Pour les mois de mai et juin (et la période d'été), c'est de l'amour du prochain dont nous allons parler. Matthieu 5/43-45 « Vous avez entendu qu'il a été dit : Psaume 139/21-22 (+ Lev. 19.18, 19.19, 22.39) Tu aimeras ton prochain, et tu haïras ton ennemi. (+ Luc 6.27-28) Mais moi, je vous dis : Aimez vos ennemis, bénissez ceux qui vous maudissent, faites du bien à ceux qui vous haïssent, et priez pour ceux qui vous maltraitent et qui vous persécutent, ainsi serez-vous les fils du Père de l’Univers Qui fait lever son soleil sur les bons et sur les méchants, Qui fait pleuvoir sur les justes et sur les injustes. »

Un défi lancé par Jésus au monde. Il est temps il me semble d'y répondre.

Mikal, Le Pèlerin d'Arès - Existentialisme : « Et vous avez appris que l'amour évangélique n'est pas un amour sentimental – si vous attendez en vous cet amour sentimental pour aimer toute l'humanité, vous risquez d'attendre longtemps – Notre amour pour l'humanité est un devoir, parce que tous les hommes ne sont pas attirants, certains sont même répugnants, dangereux..., mais il faut les aimer.. »
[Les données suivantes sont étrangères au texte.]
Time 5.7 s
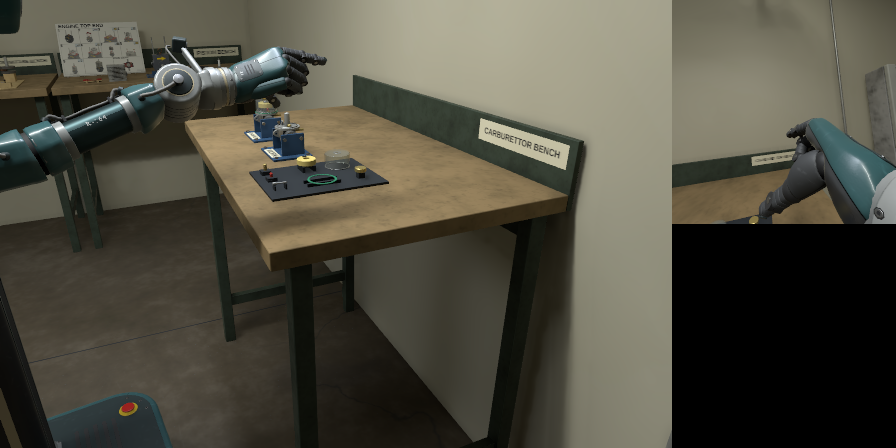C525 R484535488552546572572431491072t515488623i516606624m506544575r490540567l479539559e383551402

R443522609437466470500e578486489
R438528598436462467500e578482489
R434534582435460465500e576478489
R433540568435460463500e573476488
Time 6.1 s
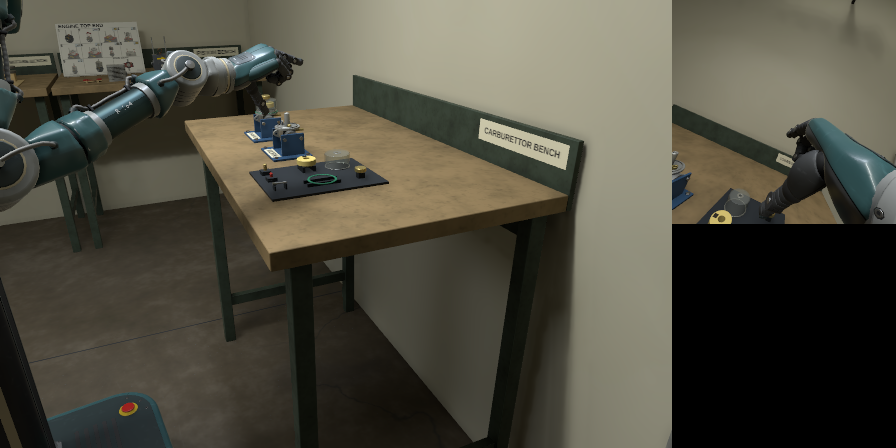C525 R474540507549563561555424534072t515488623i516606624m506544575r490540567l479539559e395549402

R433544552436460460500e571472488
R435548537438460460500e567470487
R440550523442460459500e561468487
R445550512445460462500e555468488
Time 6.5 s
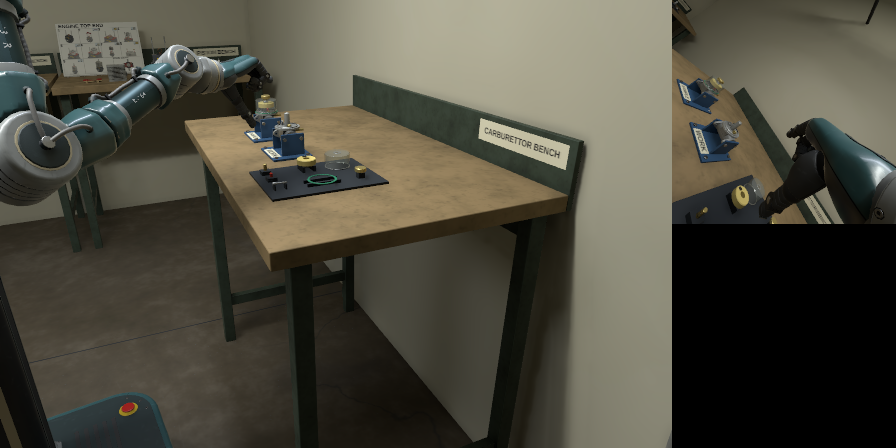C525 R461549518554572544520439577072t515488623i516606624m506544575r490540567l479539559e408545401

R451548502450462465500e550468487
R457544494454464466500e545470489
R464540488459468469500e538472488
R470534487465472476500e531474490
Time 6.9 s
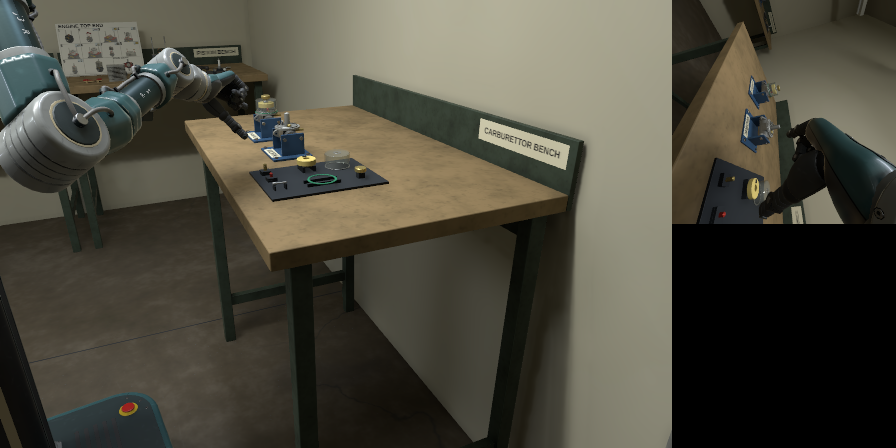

Mikal, « Amour » dans le Pèlerin d'Arès 1993-1996 : « Si l'amour évangélique n'était que sentiment ou morale, il serait accessible aux hommes qui ressentent le sentiment ou qui ont appris une morale, mais ses effets, pour salutaires et parfois admirables qu'ils soient, resteraient très limités en portée et en signification, d'insuffisants facteurs de changement. L'amour évangélique doit dépasser de beaucoup son mode fonctionnel et culturel pour devenir accomplissement, immanence à la Vie, sagesse et connaissance absolues, dynamique créatrice. Car c'est à (re) créer l'homme et le monde que la Parole d'Amour nous appelle comme elle les créa elle-même au commencement (Genèse). »

Il est nécessaire de s'écarter de ceux qui nous agressent, qui font du mal, mais comme on ne peut accepter que ceux qu'on aime d'amour évangélique souffrent, soient dans la misère, de leur faire la guerre ; comme on doit pardonner, ne pas juger, ne pas cultiver en soi de préjugés, et puisque l'amour est créateur, il permet donc des acquis sociaux, d'établir un monde de paix, de justice et de bien. Le Signe, 28/10 « … tu aimeras Mon Peuple, tu aideras l'opprimé contre l'oppresseur, le spolié contre le spoliateur ; avec tes frères des steppes, ceux qui ne prononcent pas Mon Nom, tu établiras l'équité. »

Alors le mal pourra reculer, les adeptes du mal changeront ou mourront naturellement et le monde changera lentement, mais sûrement.